Here's another old children's SF book. by a real legend of SF. Jack Williamson (1908-2006) published stories in 9 decades -- his first in 1928, his last 80 years later. He was popular from the first, and published major work in essentially all those decades, including a Science Fiction Hall of Fame story, "With Folded Hands" (1947), that still holds up even now; and a Nebula and Hugo winner as late as 2000. But in a funny way he was also always just slightly out of the mainstream of SF -- never listed with the likes of Asimov, Clarke, Heinlein, and Bradbury as truly one of the greats; often somewhat forgotten. Part of this is merit, I think -- I thought his 2000 story "The Ultimate Earth", definitely not worthy of its awards. But part may reflect gaps in his production (he spent some time doing continuity for a comic strip, and lots of time teaching.)

(cover by Robert Amundsen)
As far as I know Williamson only wrote this one "juvenile". It was published by Doubleday in 1968, and reissued by Scholastic in 1970. I encountered several Scholastic SF books over the years (Silverberg's Revolt on Alpha C, Turner's Stranger from the Depths, Del Rey's The Runaway Robot (actually by Paul Fairman), and Key's The Forgotten Door)), but I had no idea Williamson had written one. I got this book at an antique mall.

So -- it's really not very good. One of the keys to writing a good YA book is to avoid the appearance of "writing down" to your presumed audience. Williamson fails utterly in that area -- the book is over simple, and full of somewhat pandering explanation. But more than that, the plot is kind of weak, too, and the science isn't all that great (though he at least tries.)

Jeff Stone is a young man, just graduating from pilot training at the Space School. His older brother Ben graduated two years before, and went on a mission to a new star system. (Apparently these missions have a 30% fatality rate!) Ben seems to be lost as well, and there is going to be a rescue mission. Rather implausibly, Jeff is chosen. He'll accompany a fellow recent graduate, plus a girl, Lupe Flor, who was raised by hive-mind aliens after her parents crashed on their planet, and Lupe's alien friend.

They head off to the planet Topaz, 1000 light years away. There's a certain amount of (actually tolerable) guff about how the FTL drive works -- artificially reducing mass (which really doesn't make any sense but whatevery). When they get to Topaz, they are immediately attacked ... and they also hear a message from Ben.
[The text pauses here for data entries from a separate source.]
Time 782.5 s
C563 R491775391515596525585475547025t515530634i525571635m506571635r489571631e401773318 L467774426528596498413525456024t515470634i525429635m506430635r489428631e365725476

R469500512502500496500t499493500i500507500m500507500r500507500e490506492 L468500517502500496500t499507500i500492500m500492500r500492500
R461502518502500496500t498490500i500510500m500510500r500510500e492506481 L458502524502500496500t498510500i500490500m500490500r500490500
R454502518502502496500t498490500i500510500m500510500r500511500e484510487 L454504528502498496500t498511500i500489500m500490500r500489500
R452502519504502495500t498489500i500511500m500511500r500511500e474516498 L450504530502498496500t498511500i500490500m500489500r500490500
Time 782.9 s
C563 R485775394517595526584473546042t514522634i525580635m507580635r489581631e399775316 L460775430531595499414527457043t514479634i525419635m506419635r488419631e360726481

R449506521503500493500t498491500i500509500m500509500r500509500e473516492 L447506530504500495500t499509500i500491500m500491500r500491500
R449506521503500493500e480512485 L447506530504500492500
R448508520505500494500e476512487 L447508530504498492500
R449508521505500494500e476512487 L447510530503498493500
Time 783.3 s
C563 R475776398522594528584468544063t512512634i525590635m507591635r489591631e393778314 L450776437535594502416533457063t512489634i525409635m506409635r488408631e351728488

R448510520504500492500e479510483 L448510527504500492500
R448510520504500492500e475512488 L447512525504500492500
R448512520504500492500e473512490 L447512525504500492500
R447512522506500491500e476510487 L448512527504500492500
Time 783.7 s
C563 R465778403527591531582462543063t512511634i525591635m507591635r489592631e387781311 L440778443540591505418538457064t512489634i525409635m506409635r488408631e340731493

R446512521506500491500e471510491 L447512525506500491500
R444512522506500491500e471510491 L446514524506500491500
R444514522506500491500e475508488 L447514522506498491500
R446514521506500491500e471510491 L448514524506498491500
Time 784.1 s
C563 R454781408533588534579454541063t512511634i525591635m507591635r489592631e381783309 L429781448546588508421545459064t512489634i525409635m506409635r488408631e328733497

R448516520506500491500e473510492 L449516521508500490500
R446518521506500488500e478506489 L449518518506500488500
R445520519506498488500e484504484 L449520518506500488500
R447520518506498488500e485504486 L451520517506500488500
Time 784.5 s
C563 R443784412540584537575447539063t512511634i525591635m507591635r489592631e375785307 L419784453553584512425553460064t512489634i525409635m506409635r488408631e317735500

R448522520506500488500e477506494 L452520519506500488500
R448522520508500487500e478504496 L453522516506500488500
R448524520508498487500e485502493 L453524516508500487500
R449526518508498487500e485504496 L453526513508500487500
The main issue, really, is how to make contact with the aliens of this system, who seem to want to shoot first and ask questions never. And then to figure out what happened to Ben. Not surprisingly, Lupe's alien friend turns out to be vital.

The actual theme here, if laid on a bit heavy, is just fine -- the notion that all aliens, no matter how weird, even aliens who live in empty space, are fellow beings that we should be friends with. And in fact the novel's skeleton, advancing that notion, is just fine. The problem is the creaky rescue plot, and the annoyingly condescending writing style. Definitely a very minor entry in the Williamson oeuvre.